Geopolitical Shifts Drive Capital Reallocation
Kejriwal emphasized the transformative impact of changing geopolitics on global investment patterns. He referenced Mark Carney's concept of middle powers coming together, stating that the world is moving toward a new type of multipolarity. According to Kejriwal, Trump's America First policies have created space for other nations to regroup, with middle powers outside China, Russia, and the US finding common ground for collaboration.
"There is a significant change in geopolitics. The middle powers should be doing something together, not to fight against, but just to regroup," Kejriwal explained. He noted that while Trump focuses on bringing jobs back to America, the rest of the world has opportunities to chart its own course.
India Benefits from China Capital Exodus
The investment veteran highlighted how capital previously directed toward China is now pivoting to India. Despite ongoing challenges with currency movements, where the rupee's depreciation exceeds the typical 3.00% to 5.00% annual assumption, India's fundamental investment story remains compelling.
| Investment Flow Dynamics: | Details |
|---|---|
| Currency Impact: | Rupee depreciation above 3-5% annual assumption |
| China Challenges: | Lack of DPI and returns driving capital exodus |
| Pan-Asian Funds: | Increased allocation to India |
| Deal Competition: | Larger deals becoming pricier due to capital influx |
"Given what's happening in China and the lack of DPI and returns there, that money is pivoting away from China. As far as pan-Asian funds are concerned, there's more money coming into India," Kejriwal observed.
Valuation Concerns Shape Deal Activity
While investor appetite for India remains strong, Kejriwal identified valuations as the primary constraint in current deal-making. The past two years have witnessed increased exit activity, creating a robust GP-to-GP transaction market that shows no signs of slowing down.
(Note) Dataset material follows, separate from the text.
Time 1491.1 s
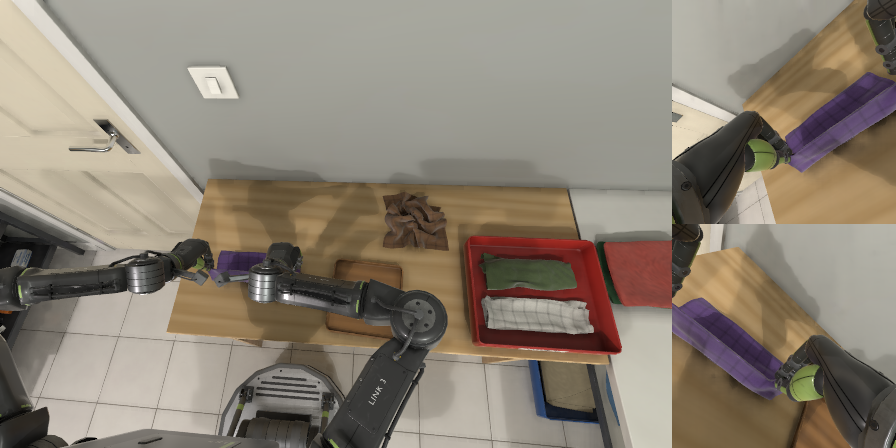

| Deal Market Dynamics: | Current Status |
|---|---|
| Primary Constraint: | Valuation levels |
| Exit Activity: | Significant increase over last two years |
| GP-to-GP Transactions: | No slowdown observed |
| Investment Strategy: | Accelerated exits, cautious entry valuations |
"Most of us tend to push the accelerator on exits and pull back a little on entry valuations," Kejriwal explained, highlighting the strategic approach private equity firms are adopting in the current environment.
Domestic Capital Drives IPO Strength
Kejriwal emphasized the resilience of India's IPO market, which operates independently of foreign capital flows. The strength comes from systematic investment plan (SIP) money and domestic capital, creating a sustainable foundation for public market activity.
"The strength of the IPO is not dependent on foreign capital. It's benefiting from all the SIP money and all the domestic money," he noted. Kejriwal characterized retail equity market participation as being at the tip of the iceberg, representing a secular flow that will continue expanding.
Sectoral Opportunities and Promoter Behavior
The investment landscape shows evolving patterns in promoter behavior, with selling stakes now viewed as strategic rather than shameful. Kejriwal identified key sectors driving opportunities:
- Financial Services: Primary focus area
- Consumer Sectors: Dominant investment theme
- Technology Services: Continued opportunities
- Healthcare: Growing potential
"What used to be a sort of sign of shame by selling out is now almost regarded as a sign of smartness. I see a significant amount of first, second, third generation business selling," Kejriwal observed.
Despite the positive outlook, Kejriwal highlighted quality concerns regarding teams, management, and ethics as key considerations for investors navigating the evolving market landscape.